Para o Sopesp e a ABTP, apesar do pedido não ter sido aceito, ainda há recursos para se apresentar neste processo. “A ABTP pediu para entrar na discussão no STF e fomos admitidos. Nossos advogados entendem que ainda cabe recurso porque concluíram que não existe trânsito em julgado. Ainda cabem embargos para que o setor possa ser ouvido. Se não coubessem, não haveria sentido em admitir a ABTP no processo”, afirmou o diretor-presidente da entidade, José Di Bella Filho, em entrevista a A Tribuna.

O executivo não adiantou do que seus advogados irão tratar nesses embargos, mas destacou os impactos negativos para o setor portuário e outros segmentos da economia, diante do início da cobrança do tributo.

“Esta medida (a cobrança do IPTU de áreas da União) atinge todo o setor de concessão de infraestrutura, como ferrovias, rodovias, saneamento, metrô e setor aeroportuário. É um custo não previsto e as avaliações do setor rodoviário, por exemplo, são de que isso inviabiliza o modelo de concessão”.

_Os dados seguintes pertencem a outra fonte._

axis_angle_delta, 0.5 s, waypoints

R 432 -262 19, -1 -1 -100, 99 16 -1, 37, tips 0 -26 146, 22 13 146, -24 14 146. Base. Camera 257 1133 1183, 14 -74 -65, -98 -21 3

Di Bella argumentou que o aumento da carga tributária “encarece economicamente o setor portuário e o comércio exterior brasileiro. Tira a competitividade do produto brasileiro e dos importados”. E considera que a Cidade pode ser prejudicada pela medida. “Há o risco de que o aumento da arrecadação afaste ou inviabilize atividades no município, já que 85% da economia de Santos giram em torno do Porto.(A cobrança de) IPTU e ISS afasta cada vez mais os investidores portuários”

“Intransigência”

A decisão dos dois órgãos empresariais foi criticada pela procuradora-geral da Prefeitura de Santos, Renata Arraes Lopes Cardoso. “Nós ganhamos este processo. Isso é claro. Tal decisão (do Sopesp e da ABTP) demonstra o verdadeiro desprezo dos empresários com a mais alta corte do País. Chama a atenção a intransigência dos empresários em não aquiescer diante da decisão do Supremo”, afirmou.

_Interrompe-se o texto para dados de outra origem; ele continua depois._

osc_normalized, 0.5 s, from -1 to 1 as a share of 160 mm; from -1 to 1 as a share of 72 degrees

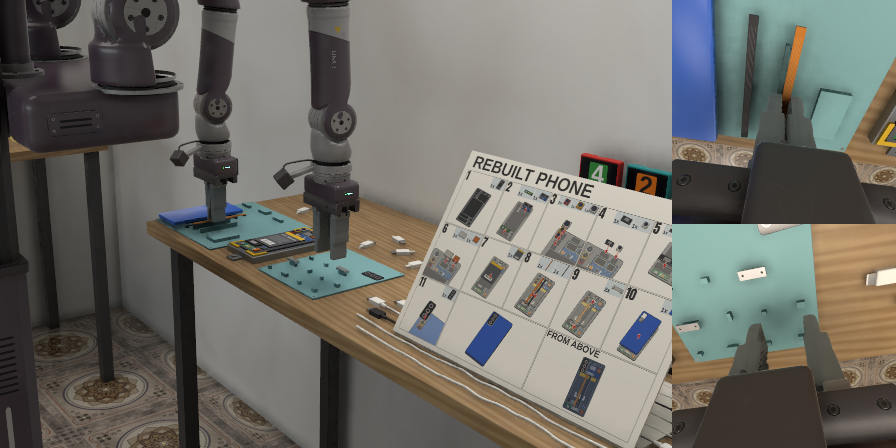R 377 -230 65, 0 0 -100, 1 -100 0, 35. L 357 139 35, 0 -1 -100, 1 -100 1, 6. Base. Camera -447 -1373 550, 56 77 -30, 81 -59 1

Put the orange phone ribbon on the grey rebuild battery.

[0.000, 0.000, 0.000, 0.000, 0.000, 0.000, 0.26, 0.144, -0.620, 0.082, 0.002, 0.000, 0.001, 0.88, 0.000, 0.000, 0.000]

Segundo Renata, a decisão do STF favorável à cobrança do IPTU já é seguida por juízes em várias instâncias e não há mais o que argumentar. Por isso, a Prefeitura irá iniciar a cobrança e empresas que não aderirem ao plano de pagamento podem ser protestadas, o que limitaria seu crédito.

“Mesmo com os empresários querendo apresentar novos pedidos de embargo, vamos iniciar a cobrança. Desde dezembro de 2017, temos autorização para o protesto”. Negociação Há duas semanas, a Prefeitura e entidades representantes dos terminais vinham negociando o pagamento do IPTU atrasado das instalações portuárias. Esse débito, quando somado a juros e multa, chega a cerca de R$ 300 milhões, segundo a Administração Municipal. No início da última semana, o prefeito Paulo Alexandre Barbosa se reuniu com dirigentes das entidades portuárias e ofereceu um plano de pagamento, com descontos de até 50% no valor de juros e multas para quitações à vista ou parceladas em até 24 vezes.

Os empresários pediram 100% de desconto em juros e multas e novos prazos, se o pagamento for à vista. Na opção parcelada, o desconto seria de até 70%. Na última sexta-feira, horas antes da decisão do Sopesp e da ABTP de sair da negociação, Barbosa melhorou sua oferta, com 100% de desconto na multa e 50% nos juros, se o IPTU atrasado for quitado à vista. Na opção parcelada, os índices seriam de até 80% e 40%, respectivamente.

O projeto de lei com esta proposta será apresentada à Câmara na próxima quarta-feira. A Tribuna procurou o Sindicato dos Operadores Portuários do Estado de São Paulo (Sopesp). Mas, segundo sua assessoria, a entidade não irá se pronunciar por enquanto.